Data analysis and statistics
All data are expressed as mean ± SEM unless otherwise stated. Significant differences were determined by Student's t test (two-tailed) and/or one- or two-way ANOVA with Bonferroni test as appropriate using GraphPad Prism 9. Normality was checked with D'Agostino & Pearson test. When a normality test failed, the Kruskal–Wallis test was used. N refers to number of animals, and n indicates number of cells or afferent units. p < 0.05 was considered significant. p values of the post hoc multiple comparisons (if applicable) are listed in figure legends. Experiments and analysis were not performed blindly.
Results
CB1R activation decreased colonic nociceptive signaling in healthy mice
To examine the analgesic effect of CB1R activation on visceral pain in vivo, a highly specific CB1R agonist ACEA (Hillard et al., 1999) was injected intraperitoneally into conscious mice 20 min before assessment of the VMR to CRD. ACEA dose-dependently decreased VMR (Fig. 1A,B; F(3,18) = 14.55, p < 0.0001, two-way repeated-measures ANOVA with Bonferroni test, N = 7 mice) with significant differences at 80 µl distention at 1 mg/kg (p = 0.0068) and 3 mg/kg (p < 0.0001). In ex vivo extracellular recordings, superfusion of ACEA (1 and 10 µm) significantly reduced afferent nerve mechanosensitivity compared with superfusion of vehicle (Fig. 1D; 1 µm: F(3,24) = 3.317, p = 0.0369, n = 9 units, N = 5 mice; 10 µm: F(3,21) = 5.972, p = 0.0041, n = 8 units, N = 5 mice, respectively, one-way repeated-measures ANOVA with Bonferroni test for both). A lower concentration of ACEA (100 nm) had no effect on mechanosensitivity (F(3,18) = 0.2470, p = 0.8624, n = 7 units, N = 5 mice, one-way repeated-measures ANOVA). Superfusion of another CB1R agonist HU-210 (1 µm) caused significant inhibition of mechanosensitivity compared with vehicle (Fig. 1E; F(3,24) = 4.799, p = 0.0093, one-way repeated-measures ANOVA with Bonferroni test, n = 10 units, N = 6 mice); lower concentrations (10 and 100 nm) had no effect (F(3,30) = 0.1908, p = 0.9018, n = 11 units, N = 5 mice; F(3,28) = 1.865, p = 0.1584, n = 10 units, N = 7 mice, respectively, one-way repeated-measures ANOVA). In agreement with the afferent nerve recordings, HU-210 concentration-dependently decreased the excitability of DRG neurons (Fig. 1F,G; F(3,45) = 4.584, p = 0.0070, n = 10-15 neurons, N = 6 mice, one-way ANOVA with Bonferroni test), with a significantly increased rheobase observed after a 30 min incubation with HU-210 1 µm (p = 0.0440) and 10 µm (p = 0.0047). This inhibitory effect of HU-210 (10 µm) was blocked by a specific CB1R antagonist, AM-251 (1 µm) (Trang et al., 2007) (Fig. 1H; F(2,33) = 6.801, p = 0.0034, one-way ANOVA with Bonferroni test, n = 11-13 neurons, N = 5 mice).
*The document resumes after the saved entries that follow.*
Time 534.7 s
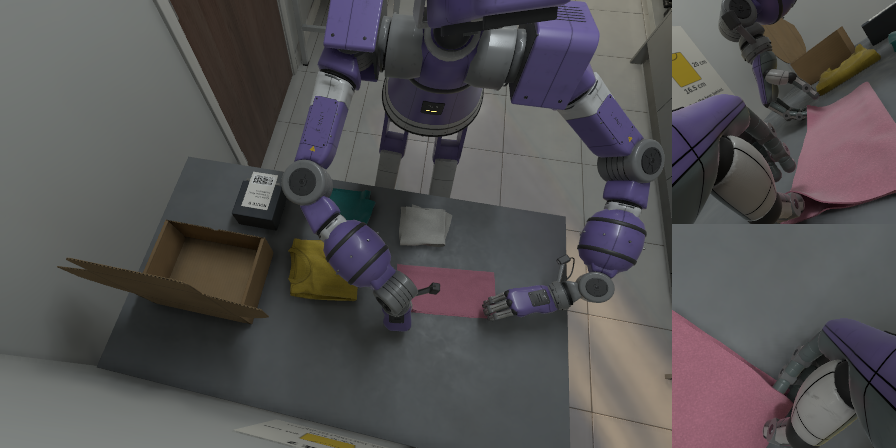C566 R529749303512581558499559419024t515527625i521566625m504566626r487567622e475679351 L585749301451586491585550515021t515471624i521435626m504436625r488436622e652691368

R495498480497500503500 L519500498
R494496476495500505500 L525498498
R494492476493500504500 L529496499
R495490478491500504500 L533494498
CB2R activation did not decrease colonic nociceptive signaling
In contrast to the CB1R agonist, the CB2R agonist HU-308 did not reduce VMR to CRD (Fig. 2A; F(3,21) = 1.255, p = 0.3151, two-way ANOVA, N = 8), with 3 mg/kg HU-308 having a tendency to increase VMR. Superfusion of the CB2R agonist HU-308 (1 and 10 µm) did not alter colonic afferent nerve mechanosensitivity compared with vehicle (Fig. 2B). This effect was mirrored by another specific CB2R agonist, JWH-133 (Huffman et al., 1999), where 1 and 10 µm concentrations had no effect on colonic afferent nerve mechanosensitivity compared with vehicle (Fig. 2C). In patch-clamp recordings, neither HU-308, nor JWH-133, attenuated DRG neuron excitability; a higher concentration of HU-308 (10 µm) increased DRG neuron excitability (Fig. 2D; F(3,38) = 5.941, p = 0.0020, one-way ANOVA with Bonferroni test, n = 10 or 11 neurons, N = 5 mice). JWH-133 had no significant effect on rheobase (Fig. 2E; F(3,40) = 0.7058, p = 0.5542, one-way ANOVA with Bonferroni test, n = 10-13 neurons, N = 5 mice). Together, CB2R agonists did not have an analgesic effect on colonic nociceptive signaling.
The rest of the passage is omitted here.